PRETORIA — Despite ongoing healthcare shortages across the country, thousands of qualified doctors and medical practitioners remain unemployed due to systemic workforce planning failures, according to Dr. Kgosi Letlape, Member of the Portfolio Committee on Health.
Building on earlier discussions that included insights from Dr. Mnisi, Dr. Letlape addressed the growing paradox of a strained medical system operating alongside a surplus of jobless, trained professionals. He identified the root cause as a profound “systems problem,” emphasizing that without elevating health to a national competence, accountability will remain elusive. Currently, the national ministry frequently deflects responsibility by citing provincial jurisdiction, leaving the sector without a unified master plan.

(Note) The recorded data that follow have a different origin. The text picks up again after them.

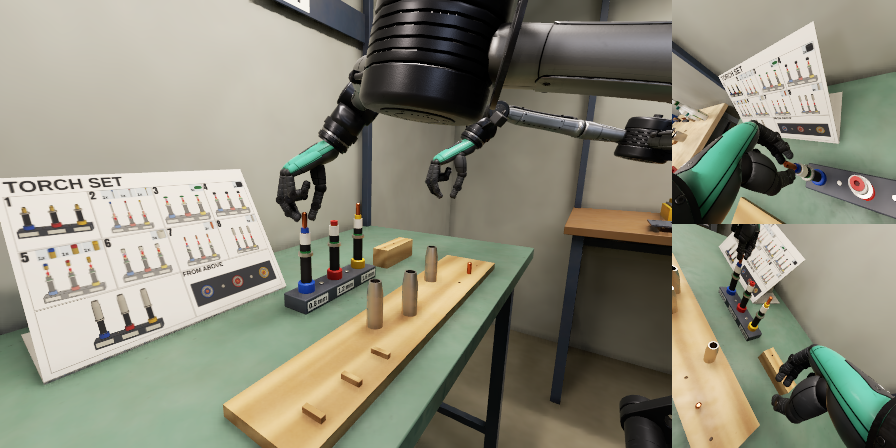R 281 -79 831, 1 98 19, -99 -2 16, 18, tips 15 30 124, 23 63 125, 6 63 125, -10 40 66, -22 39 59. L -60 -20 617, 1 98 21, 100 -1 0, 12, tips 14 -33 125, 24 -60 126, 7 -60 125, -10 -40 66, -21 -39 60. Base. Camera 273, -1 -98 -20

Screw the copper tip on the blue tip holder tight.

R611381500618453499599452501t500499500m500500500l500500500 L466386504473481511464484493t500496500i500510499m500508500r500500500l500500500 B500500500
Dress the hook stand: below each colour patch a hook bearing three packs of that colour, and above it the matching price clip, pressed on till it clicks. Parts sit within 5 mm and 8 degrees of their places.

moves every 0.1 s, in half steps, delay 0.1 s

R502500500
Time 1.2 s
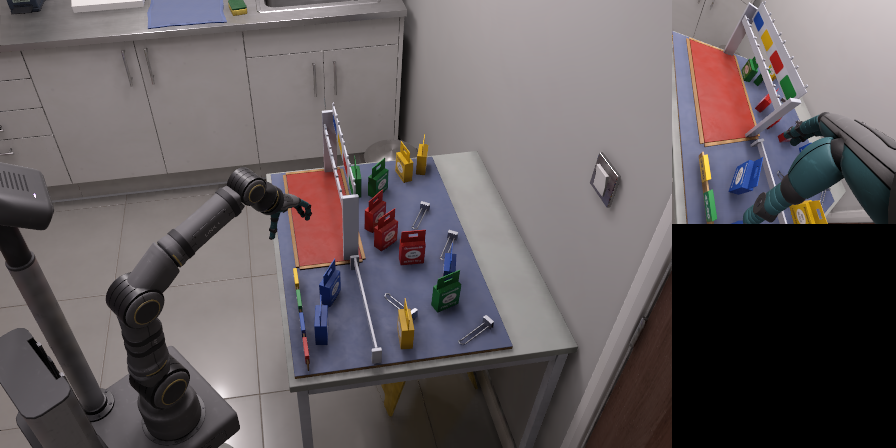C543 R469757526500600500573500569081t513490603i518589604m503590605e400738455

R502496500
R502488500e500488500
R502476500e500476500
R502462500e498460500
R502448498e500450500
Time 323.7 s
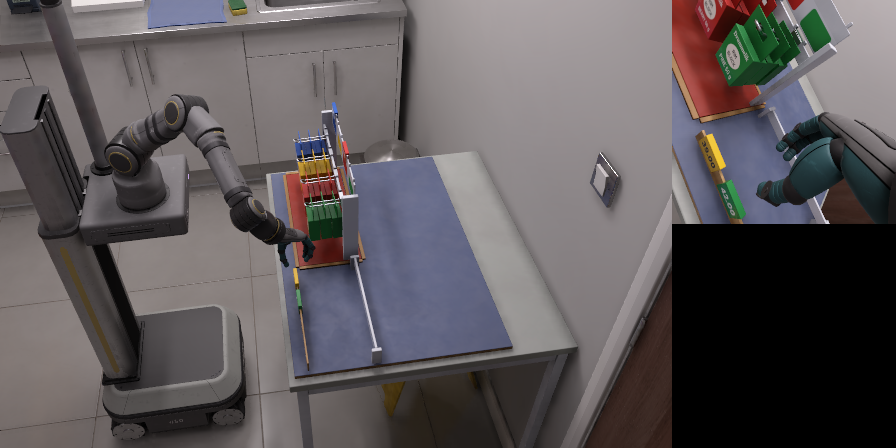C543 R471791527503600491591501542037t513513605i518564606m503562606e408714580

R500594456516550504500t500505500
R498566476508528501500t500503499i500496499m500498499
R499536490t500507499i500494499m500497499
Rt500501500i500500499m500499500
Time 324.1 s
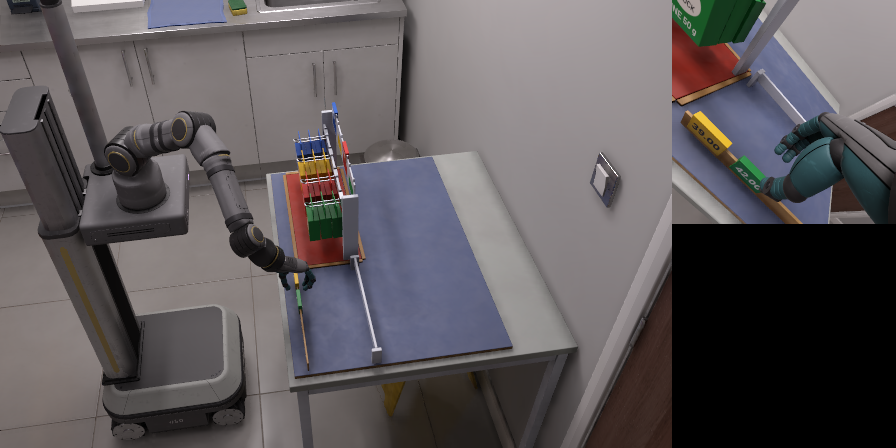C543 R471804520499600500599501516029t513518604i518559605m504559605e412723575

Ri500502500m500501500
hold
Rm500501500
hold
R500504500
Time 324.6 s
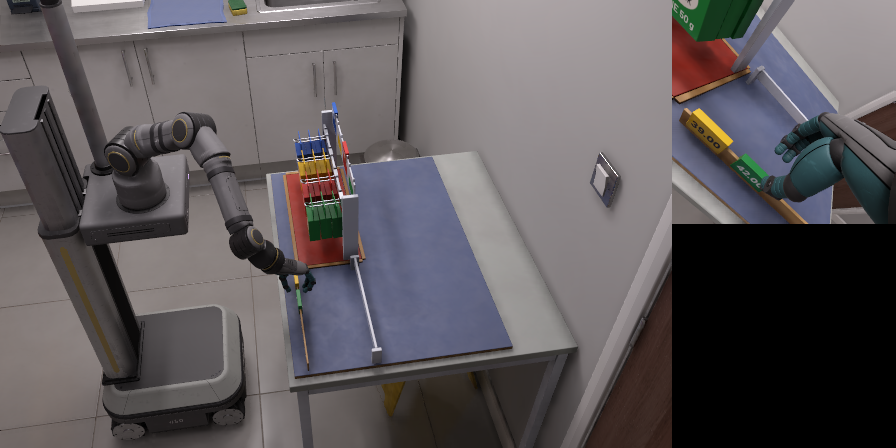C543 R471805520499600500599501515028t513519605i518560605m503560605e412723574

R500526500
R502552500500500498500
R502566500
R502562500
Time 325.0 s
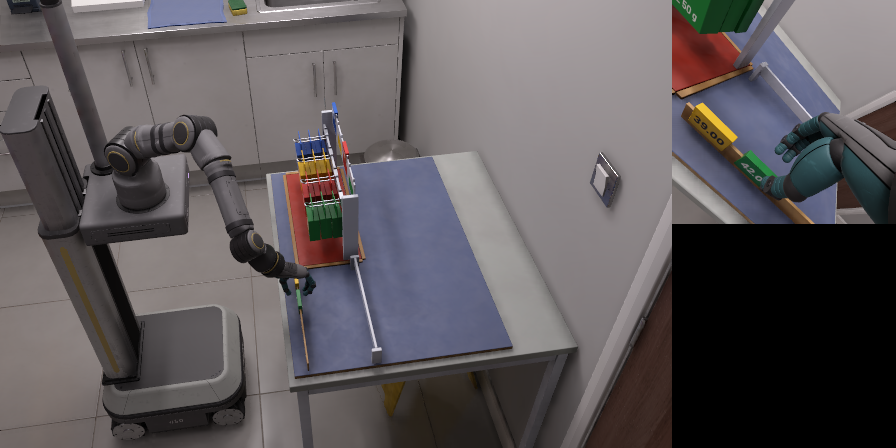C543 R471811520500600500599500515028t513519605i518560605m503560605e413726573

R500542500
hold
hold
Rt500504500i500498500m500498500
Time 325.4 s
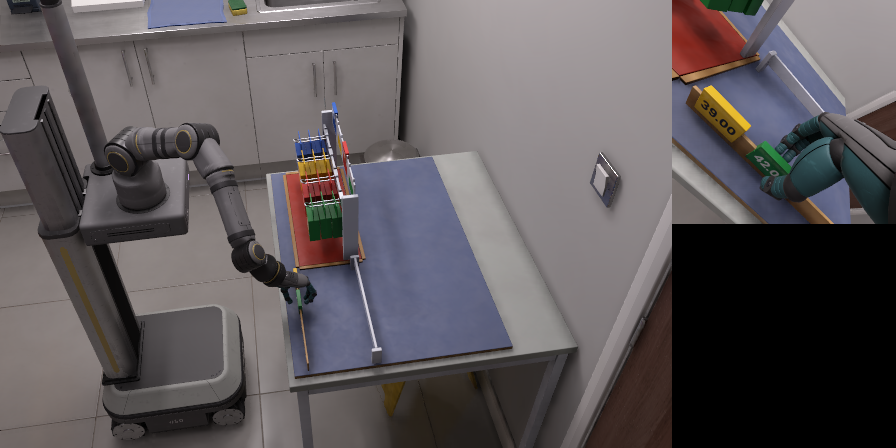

A critical missing element, Dr. Letlape noted, is a comprehensive, data-driven blueprint. He argued that every public health institution must have clearly defined metrics detailing its capacity, physical size, covered population, and exact required staff complement. Without this foundational data, the systematic absorption of unemployed healthcare professionals—including doctors, nurses, optometrists, and dentists—will remain impossible.
While Parliament has successfully petitioned the Minister of Finance to release funds specifically for employing essential healthcare workers, Dr. Letlape highlighted a major legislative loophole. Because these funds are not allocated as conditional grants, provincial departments retain the discretion to divert the money toward unrelated expenses. He warned that provinces can legally spend the money on overseas trips, foreign World Health Organization visits, or irrelevant training programs outside the country, completely ignoring local training facilities and hiring needs.
The Member of the Portfolio Committee on Health also condemned the common administrative practice of freezing a medical post when a doctor resigns in order to “balance the box.” Dr. Letlape stated that this deliberate obstruction, which prevents newly qualified doctors from being absorbed into the system, should be declared a “crime against humanity” punishable in the courts of law.
Accountability and parliamentary oversight remain severely compromised by these structural anomalies. Dr. Letlape revealed that lawmakers frequently face active resistance when attempting unscheduled oversight visits. He cited a recent incident where a hospital CEO in KwaZulu-Natal called the police to evict a Member of Parliament belonging to the health portfolio committee during an inspection.
This lack of transparency is compounded by provincial health “embassies” that operate without answering to Parliament or the public. In many cases, hospital CEOs are entirely unaware of their mandated staff complements, pointing to a severe leadership and management challenge within the sector.
To resolve the crisis, Dr. Letlape is pushing for statutory revisions to centralize health management under a single Minister of Health, ensuring a unified, nationally funded master plan is implemented across all provinces. Until these political and structural arrangements are reformed, he warned, the healthcare system will continue to mismanage its most vital resource: its people.